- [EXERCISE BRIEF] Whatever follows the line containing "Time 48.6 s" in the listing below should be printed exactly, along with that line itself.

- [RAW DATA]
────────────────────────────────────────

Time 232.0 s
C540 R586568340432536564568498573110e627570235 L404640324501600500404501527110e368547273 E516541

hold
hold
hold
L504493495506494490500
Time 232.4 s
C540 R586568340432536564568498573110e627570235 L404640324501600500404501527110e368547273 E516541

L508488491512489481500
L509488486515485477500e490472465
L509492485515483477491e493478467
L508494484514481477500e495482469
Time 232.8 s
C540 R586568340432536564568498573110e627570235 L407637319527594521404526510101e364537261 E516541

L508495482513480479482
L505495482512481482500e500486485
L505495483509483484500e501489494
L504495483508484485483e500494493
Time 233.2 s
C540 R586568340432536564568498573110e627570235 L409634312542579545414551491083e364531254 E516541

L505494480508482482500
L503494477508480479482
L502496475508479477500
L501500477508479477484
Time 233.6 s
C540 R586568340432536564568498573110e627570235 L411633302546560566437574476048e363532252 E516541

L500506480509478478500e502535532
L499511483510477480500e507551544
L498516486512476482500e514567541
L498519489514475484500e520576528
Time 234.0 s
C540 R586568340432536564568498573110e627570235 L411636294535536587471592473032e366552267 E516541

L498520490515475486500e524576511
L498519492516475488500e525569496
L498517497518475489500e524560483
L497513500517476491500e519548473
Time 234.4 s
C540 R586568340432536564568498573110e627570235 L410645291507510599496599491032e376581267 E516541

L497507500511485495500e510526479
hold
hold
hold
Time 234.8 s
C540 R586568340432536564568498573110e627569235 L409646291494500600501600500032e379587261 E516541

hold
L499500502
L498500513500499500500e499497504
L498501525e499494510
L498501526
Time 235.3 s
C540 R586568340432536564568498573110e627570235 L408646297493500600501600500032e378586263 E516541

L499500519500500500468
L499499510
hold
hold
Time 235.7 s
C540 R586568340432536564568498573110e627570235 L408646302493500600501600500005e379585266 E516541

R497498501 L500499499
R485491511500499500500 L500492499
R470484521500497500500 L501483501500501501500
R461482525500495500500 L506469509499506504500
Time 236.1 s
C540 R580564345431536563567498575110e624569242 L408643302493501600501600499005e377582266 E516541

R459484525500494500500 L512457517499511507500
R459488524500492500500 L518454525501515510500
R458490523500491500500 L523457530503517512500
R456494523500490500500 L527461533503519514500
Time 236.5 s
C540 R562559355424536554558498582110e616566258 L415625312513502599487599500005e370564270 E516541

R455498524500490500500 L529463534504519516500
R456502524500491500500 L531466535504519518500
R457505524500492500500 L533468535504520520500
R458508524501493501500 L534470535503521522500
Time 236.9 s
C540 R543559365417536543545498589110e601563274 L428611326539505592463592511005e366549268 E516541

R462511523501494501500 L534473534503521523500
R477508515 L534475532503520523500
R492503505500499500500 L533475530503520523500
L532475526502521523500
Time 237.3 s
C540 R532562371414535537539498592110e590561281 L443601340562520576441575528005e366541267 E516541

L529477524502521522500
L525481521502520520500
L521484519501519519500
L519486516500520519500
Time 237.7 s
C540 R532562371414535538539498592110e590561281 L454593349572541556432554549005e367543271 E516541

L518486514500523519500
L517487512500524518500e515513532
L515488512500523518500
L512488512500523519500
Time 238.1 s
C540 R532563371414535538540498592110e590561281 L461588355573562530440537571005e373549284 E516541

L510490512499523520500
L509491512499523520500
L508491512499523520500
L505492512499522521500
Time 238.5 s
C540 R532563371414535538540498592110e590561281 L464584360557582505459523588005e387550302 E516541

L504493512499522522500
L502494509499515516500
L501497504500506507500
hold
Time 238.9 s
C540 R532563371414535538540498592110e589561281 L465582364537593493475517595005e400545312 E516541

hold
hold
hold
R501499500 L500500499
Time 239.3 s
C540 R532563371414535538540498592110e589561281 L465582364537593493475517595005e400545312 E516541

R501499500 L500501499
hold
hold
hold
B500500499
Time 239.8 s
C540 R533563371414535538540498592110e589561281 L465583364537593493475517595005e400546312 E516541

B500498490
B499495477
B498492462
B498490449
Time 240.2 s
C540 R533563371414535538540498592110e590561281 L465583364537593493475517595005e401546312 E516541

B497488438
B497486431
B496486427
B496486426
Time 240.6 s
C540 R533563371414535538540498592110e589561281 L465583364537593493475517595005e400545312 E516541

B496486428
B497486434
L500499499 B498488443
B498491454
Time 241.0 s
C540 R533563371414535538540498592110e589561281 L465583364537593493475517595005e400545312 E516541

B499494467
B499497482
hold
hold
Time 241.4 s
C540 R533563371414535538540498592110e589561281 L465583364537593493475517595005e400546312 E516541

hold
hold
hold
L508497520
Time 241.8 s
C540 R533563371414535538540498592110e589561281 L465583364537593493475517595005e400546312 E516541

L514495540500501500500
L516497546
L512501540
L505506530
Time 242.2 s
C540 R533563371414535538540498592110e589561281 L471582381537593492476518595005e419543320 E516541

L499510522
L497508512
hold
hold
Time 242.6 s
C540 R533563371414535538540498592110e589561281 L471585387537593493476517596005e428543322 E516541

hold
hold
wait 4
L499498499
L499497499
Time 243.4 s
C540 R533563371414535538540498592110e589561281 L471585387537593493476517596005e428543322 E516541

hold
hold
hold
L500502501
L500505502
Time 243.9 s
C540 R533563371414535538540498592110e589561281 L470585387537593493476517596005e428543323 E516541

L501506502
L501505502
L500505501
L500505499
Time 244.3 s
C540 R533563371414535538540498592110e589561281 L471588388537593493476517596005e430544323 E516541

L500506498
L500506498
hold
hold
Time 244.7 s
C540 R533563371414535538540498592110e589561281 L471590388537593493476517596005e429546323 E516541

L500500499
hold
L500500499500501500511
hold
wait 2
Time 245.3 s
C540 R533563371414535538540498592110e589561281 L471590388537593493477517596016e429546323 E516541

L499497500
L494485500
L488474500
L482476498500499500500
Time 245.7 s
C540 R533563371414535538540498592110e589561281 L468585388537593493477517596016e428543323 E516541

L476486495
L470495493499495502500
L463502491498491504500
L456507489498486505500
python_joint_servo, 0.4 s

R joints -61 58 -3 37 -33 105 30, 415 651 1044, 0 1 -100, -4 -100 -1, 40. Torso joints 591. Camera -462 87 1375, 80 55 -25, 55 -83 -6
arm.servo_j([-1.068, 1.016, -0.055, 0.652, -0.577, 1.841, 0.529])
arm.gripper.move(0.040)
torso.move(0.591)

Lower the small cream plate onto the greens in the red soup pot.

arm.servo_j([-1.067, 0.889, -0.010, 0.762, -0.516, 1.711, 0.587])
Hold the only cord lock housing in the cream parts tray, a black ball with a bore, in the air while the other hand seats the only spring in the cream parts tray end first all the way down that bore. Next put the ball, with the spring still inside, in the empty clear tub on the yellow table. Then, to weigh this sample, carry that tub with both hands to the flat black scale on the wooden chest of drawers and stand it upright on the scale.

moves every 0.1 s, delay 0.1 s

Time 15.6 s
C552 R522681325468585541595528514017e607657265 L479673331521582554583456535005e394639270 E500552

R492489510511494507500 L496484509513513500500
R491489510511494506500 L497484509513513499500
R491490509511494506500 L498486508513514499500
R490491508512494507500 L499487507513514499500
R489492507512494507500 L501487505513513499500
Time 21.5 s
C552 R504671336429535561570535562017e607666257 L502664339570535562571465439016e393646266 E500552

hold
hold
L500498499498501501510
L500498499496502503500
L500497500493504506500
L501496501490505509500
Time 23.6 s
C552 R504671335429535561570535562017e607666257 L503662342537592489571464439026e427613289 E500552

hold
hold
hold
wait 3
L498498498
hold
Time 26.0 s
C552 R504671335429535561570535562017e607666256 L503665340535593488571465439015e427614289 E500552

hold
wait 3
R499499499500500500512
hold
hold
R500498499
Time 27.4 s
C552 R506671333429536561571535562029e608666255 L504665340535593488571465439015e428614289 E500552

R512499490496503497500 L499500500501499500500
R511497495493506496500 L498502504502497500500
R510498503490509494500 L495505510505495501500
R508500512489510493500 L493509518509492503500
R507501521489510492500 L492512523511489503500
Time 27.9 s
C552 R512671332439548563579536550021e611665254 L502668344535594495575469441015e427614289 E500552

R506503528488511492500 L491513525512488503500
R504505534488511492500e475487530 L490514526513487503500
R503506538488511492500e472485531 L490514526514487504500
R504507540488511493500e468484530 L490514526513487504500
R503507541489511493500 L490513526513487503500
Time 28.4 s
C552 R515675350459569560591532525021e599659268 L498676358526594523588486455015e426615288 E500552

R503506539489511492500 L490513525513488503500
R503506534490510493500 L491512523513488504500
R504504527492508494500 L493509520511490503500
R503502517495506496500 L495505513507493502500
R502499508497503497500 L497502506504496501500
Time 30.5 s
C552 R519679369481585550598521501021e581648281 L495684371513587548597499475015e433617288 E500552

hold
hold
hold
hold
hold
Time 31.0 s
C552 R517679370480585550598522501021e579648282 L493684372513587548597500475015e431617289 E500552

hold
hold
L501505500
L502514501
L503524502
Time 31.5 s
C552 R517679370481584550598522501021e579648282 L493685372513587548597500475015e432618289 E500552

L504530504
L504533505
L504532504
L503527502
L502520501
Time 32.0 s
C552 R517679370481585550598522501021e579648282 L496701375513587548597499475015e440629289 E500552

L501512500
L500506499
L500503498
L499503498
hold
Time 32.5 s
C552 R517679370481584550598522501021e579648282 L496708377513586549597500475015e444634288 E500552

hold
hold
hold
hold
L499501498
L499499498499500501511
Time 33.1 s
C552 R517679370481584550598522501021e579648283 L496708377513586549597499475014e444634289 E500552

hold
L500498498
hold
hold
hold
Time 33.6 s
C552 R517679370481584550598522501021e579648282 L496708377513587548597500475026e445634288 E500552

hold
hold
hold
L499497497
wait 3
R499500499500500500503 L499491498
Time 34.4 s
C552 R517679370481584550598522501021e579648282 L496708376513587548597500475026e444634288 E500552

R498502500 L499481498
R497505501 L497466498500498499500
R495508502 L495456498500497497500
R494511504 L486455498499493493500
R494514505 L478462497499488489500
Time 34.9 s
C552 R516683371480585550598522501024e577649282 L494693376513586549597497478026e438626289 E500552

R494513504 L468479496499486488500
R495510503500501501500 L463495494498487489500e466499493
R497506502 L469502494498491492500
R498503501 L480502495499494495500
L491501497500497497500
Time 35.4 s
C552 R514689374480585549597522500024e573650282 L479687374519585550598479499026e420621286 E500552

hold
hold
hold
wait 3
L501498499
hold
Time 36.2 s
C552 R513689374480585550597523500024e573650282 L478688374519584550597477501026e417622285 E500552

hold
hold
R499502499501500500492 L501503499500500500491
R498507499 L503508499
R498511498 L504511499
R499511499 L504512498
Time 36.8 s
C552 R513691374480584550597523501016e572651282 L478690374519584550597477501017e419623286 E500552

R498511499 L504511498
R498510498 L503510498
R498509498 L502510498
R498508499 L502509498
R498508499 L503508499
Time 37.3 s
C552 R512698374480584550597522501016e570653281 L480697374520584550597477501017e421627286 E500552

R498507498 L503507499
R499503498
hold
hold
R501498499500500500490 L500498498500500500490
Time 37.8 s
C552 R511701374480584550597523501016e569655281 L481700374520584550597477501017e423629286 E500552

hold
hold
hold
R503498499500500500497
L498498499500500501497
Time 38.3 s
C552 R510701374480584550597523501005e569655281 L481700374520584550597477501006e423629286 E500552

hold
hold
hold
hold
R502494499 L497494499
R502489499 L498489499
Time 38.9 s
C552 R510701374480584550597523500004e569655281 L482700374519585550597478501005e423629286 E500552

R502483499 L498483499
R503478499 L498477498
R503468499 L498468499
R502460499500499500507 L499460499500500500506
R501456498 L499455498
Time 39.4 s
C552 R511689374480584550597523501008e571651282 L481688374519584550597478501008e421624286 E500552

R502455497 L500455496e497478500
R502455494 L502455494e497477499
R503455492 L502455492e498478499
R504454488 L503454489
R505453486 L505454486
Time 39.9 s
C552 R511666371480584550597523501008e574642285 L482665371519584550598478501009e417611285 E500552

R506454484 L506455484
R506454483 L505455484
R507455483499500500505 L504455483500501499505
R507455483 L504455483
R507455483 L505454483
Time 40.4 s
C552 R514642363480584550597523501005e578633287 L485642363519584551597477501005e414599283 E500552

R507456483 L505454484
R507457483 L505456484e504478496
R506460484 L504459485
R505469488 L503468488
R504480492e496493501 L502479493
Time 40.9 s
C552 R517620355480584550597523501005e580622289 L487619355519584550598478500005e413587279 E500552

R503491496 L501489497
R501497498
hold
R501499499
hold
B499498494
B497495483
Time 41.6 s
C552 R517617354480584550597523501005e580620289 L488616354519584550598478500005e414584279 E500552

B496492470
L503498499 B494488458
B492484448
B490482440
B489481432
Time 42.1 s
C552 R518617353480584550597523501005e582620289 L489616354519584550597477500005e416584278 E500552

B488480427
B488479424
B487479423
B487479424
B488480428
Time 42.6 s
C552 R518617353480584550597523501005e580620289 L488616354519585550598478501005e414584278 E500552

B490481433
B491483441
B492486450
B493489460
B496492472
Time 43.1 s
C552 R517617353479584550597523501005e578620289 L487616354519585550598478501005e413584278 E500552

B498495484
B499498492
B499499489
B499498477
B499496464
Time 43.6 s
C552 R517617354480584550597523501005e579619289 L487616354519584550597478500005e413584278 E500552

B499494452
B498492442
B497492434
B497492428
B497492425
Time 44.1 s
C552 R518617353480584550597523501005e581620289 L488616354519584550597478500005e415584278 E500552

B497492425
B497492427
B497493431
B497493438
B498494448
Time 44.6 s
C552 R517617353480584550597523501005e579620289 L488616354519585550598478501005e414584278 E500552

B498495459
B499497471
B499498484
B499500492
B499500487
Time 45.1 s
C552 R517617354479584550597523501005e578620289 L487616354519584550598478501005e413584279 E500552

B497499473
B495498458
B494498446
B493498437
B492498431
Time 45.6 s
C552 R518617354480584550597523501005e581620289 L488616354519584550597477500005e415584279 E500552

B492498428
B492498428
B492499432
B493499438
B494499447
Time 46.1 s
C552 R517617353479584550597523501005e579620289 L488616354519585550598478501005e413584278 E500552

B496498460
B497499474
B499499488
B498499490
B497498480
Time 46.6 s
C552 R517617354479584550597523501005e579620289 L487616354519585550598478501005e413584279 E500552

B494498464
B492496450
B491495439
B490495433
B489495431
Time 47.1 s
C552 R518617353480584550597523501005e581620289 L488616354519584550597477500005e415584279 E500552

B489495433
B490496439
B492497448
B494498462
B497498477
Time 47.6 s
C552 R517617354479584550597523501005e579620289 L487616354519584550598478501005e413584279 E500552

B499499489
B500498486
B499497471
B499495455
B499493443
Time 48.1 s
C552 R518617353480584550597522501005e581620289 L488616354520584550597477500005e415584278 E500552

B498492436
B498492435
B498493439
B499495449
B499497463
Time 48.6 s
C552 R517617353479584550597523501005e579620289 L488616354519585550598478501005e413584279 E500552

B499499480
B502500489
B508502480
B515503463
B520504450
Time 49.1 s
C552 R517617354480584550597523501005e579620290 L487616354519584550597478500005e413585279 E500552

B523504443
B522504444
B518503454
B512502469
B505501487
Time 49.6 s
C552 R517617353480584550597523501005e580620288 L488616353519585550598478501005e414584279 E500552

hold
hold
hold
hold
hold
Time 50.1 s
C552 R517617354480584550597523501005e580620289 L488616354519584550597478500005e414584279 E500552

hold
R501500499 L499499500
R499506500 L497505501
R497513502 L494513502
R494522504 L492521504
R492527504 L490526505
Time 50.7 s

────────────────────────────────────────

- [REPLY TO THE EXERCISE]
Time 48.6 s
C552 R517617353479584550597523501005e579620289 L488616354519585550598478501005e413584279 E500552

B499499480
B502500489
B508502480
B515503463
B520504450
Time 49.1 s
C552 R517617354480584550597523501005e579620290 L487616354519584550597478500005e413585279 E500552

B523504443
B522504444
B518503454
B512502469
B505501487
Time 49.6 s
C552 R517617353480584550597523501005e580620288 L488616353519585550598478501005e414584279 E500552

hold
hold
hold
hold
hold
Time 50.1 s
C552 R517617354480584550597523501005e580620289 L488616354519584550597478500005e414584279 E500552

hold
R501500499 L499499500
R499506500 L497505501
R497513502 L494513502
R494522504 L492521504
R492527504 L490526505
Time 50.7 s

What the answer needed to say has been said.